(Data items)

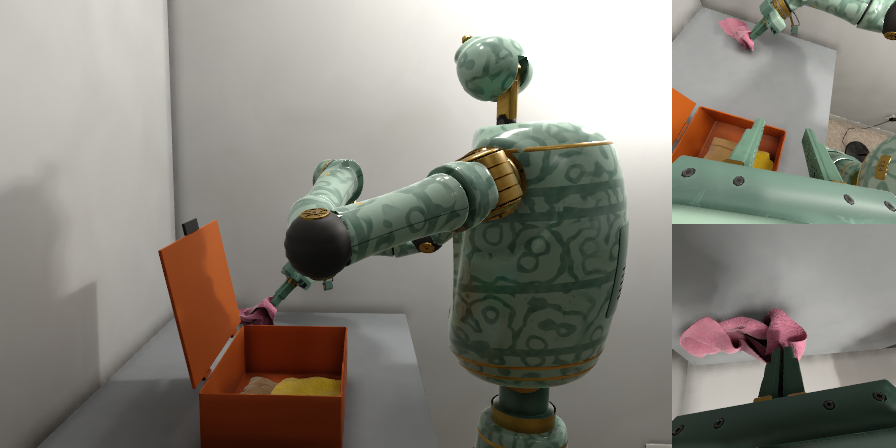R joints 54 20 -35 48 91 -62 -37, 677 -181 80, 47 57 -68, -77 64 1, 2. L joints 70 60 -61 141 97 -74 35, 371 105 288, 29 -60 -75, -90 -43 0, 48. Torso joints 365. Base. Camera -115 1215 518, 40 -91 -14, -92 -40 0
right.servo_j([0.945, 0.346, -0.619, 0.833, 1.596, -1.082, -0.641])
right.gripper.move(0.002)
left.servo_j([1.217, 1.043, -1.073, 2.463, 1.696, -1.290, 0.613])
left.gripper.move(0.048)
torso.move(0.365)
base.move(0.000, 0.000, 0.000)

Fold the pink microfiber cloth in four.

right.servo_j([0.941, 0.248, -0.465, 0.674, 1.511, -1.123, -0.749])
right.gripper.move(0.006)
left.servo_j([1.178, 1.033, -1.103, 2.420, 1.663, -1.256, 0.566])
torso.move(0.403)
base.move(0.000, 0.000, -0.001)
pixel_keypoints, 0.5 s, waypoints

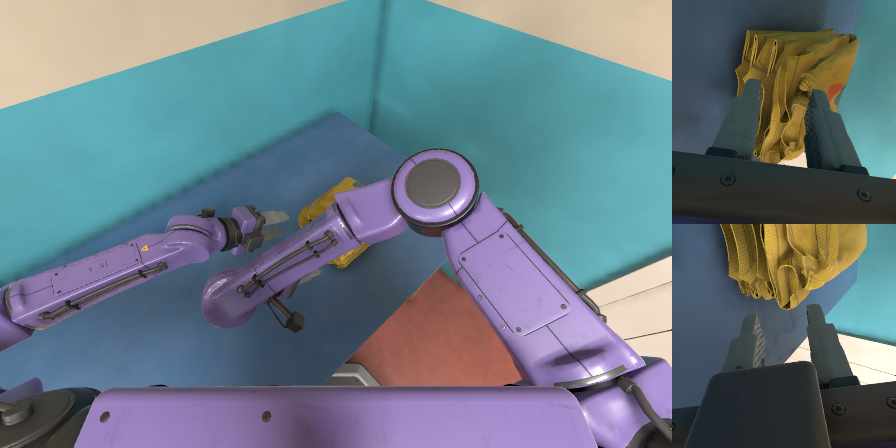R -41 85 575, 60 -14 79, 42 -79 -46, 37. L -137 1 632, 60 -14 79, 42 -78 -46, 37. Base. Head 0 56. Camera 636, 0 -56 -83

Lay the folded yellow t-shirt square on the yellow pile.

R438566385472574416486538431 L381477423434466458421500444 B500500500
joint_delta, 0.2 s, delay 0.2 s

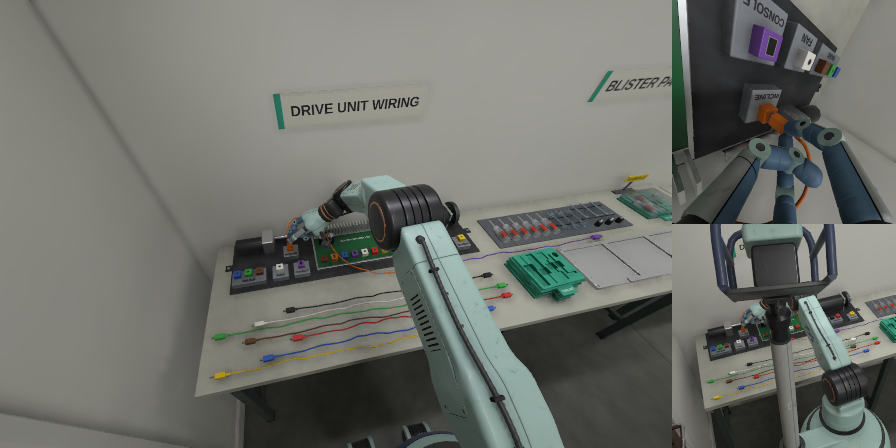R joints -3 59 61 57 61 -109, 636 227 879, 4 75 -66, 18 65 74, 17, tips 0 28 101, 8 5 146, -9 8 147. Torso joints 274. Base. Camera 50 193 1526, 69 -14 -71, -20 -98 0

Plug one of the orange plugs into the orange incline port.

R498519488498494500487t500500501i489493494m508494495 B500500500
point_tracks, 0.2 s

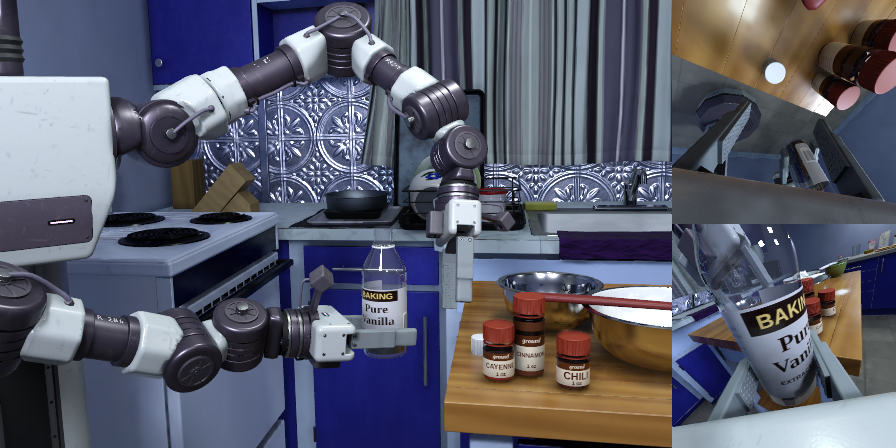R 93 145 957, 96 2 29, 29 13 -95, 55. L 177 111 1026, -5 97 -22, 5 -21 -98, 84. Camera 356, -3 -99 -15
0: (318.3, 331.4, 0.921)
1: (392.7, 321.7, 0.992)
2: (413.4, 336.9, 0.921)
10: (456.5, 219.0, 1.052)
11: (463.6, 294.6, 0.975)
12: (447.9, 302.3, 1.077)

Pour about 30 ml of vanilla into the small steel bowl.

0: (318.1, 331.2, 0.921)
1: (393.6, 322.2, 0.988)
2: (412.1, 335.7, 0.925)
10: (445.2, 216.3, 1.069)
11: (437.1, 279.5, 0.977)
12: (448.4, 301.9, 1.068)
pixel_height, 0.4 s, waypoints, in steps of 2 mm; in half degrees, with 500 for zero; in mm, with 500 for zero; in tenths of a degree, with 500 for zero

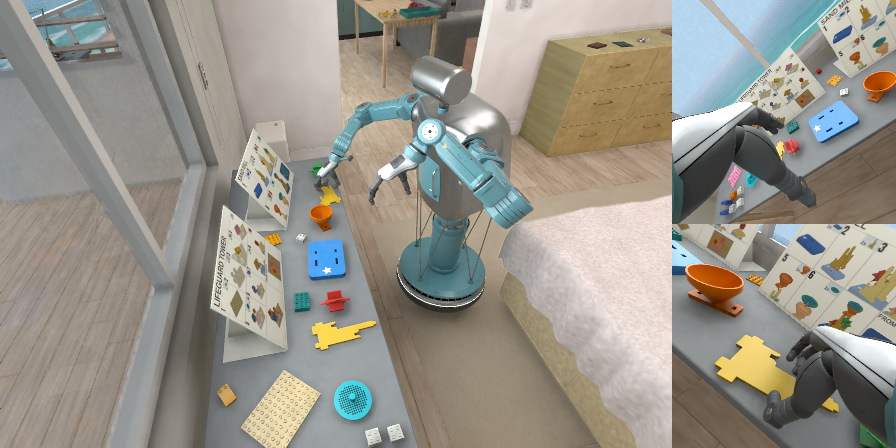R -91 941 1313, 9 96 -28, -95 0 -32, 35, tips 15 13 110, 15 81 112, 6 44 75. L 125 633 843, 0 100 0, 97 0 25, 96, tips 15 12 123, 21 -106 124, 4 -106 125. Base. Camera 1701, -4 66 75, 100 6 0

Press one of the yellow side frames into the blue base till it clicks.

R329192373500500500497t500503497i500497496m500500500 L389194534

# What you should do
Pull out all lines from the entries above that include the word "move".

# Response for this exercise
right.gripper.move(0.002)
left.gripper.move(0.048)
torso.move(0.365)
base.move(0.000, 0.000, 0.000)
right.gripper.move(0.006)
torso.move(0.403)
base.move(0.000, 0.000, -0.001)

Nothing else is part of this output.